Solve dy/dx = y(4-y) given (0,1)

[burgerandcheese]

I just need help with 8(ii). Why is my working wrong? And why did my teacher say that there is no need for the modulus?
If there was no modulus, then I would arrive at -1/3 = e^(4c) after substituting (0,1) but then that would be a false since the range of the exp function is >0 ?? Please help me.

 

[Deleted member 4993]

View attachment 20176

I just need help with 8(ii). Why is my working wrong? And why did my teacher say that there is no need for the modulus?
If there was no modulus, then I would arrive at -1/3 = e^(4c) after substituting (0,1) but then that would be a false since the range of the exp function is >0 ?? Please help me.

View attachment 20177

Please show intermediate steps between steps 2 and 3.

 

[yoscar04]

You should get y(x)=4e^x/(e^(4x)+3).
You got a problem with one of your signs.

 

[LCKurtz]

A much less error prone simplification starts where you have [MATH]\frac y {y-4} = \pm e^{4x+4c}[/MATH]. Write that as [math]\frac y {y-4} = \pm e^{4x}e^{4c} = Ke^{4x}[/MATH] so [math]\frac y {y-4} = Ke^{4x}[/MATH]. Now put [MATH]y=1[/MATH] when [MATH]x=0[/MATH] and follow through. It won't be full of logs and will be easier to work without mistakes.

 

[yoscar04]

You should get y(x)=4e^x/(e^(4x)+3).
You got a problem with one of your signs.

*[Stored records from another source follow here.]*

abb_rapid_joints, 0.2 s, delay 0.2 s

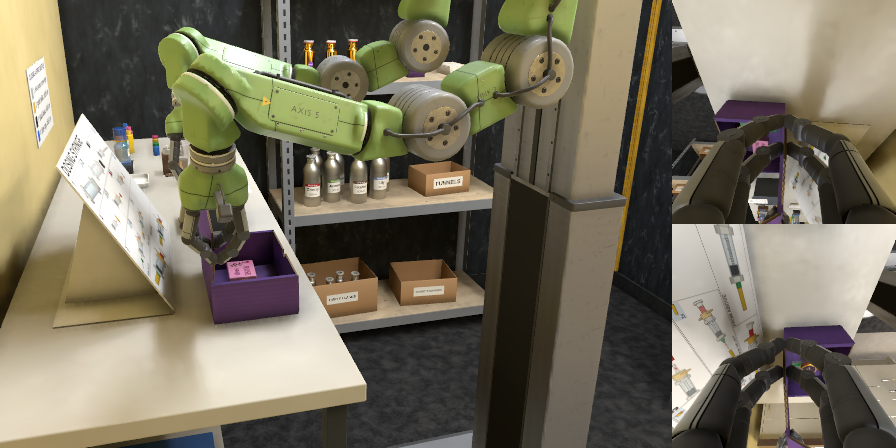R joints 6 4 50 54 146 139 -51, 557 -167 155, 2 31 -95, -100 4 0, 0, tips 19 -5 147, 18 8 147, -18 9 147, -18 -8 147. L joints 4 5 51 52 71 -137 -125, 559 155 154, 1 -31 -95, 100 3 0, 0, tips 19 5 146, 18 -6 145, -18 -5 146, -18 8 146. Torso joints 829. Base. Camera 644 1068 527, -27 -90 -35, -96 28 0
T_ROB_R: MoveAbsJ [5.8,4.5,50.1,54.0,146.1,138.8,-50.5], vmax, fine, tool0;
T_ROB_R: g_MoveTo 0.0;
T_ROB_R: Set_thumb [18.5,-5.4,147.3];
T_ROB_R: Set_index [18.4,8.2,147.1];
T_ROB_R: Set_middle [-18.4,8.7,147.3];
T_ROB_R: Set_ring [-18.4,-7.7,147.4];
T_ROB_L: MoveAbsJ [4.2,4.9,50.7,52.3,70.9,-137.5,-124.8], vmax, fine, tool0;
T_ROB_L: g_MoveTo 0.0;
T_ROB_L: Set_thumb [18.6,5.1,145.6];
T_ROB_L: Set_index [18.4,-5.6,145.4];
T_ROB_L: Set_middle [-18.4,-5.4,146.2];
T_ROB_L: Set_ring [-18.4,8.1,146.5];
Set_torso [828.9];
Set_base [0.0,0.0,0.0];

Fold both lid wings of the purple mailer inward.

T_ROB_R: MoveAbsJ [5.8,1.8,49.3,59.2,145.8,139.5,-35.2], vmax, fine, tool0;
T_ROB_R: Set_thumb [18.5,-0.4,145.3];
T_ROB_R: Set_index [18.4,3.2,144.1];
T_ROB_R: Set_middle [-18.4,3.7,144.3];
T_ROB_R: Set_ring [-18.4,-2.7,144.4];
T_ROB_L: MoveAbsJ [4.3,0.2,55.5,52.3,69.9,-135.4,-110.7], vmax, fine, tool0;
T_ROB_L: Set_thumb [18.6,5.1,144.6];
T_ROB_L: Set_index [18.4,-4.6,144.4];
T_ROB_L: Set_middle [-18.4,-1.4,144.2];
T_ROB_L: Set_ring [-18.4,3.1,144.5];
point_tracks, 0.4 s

forgot a 4 in the exponential in the numerator.

 

[Steven G]

When you multiply C by 4 you get C (it's a different C!).

C and 4C are just constants. Call them C.

 

[Steven G]

Note that y/(y-4) = (y-4)/(y-4) + 4/(y-4) = 1 + 4/(y-4).


Then solve for 1/(y-4) and easily solve for y.

Since e^a+b = e^ae^b you should realize that e^4x+c e^ce^4x=ce^4x

 

[Steven G]

Your 2nd error is in solving 1/3 = e^4c. You should get 4c = -ln(3)

 

[burgerandcheese]

You should get y(x)=4e^x/(e^(4x)+3).
You got a problem with one of your signs.

I followed Jomo's advice and got this. I think this is correct too.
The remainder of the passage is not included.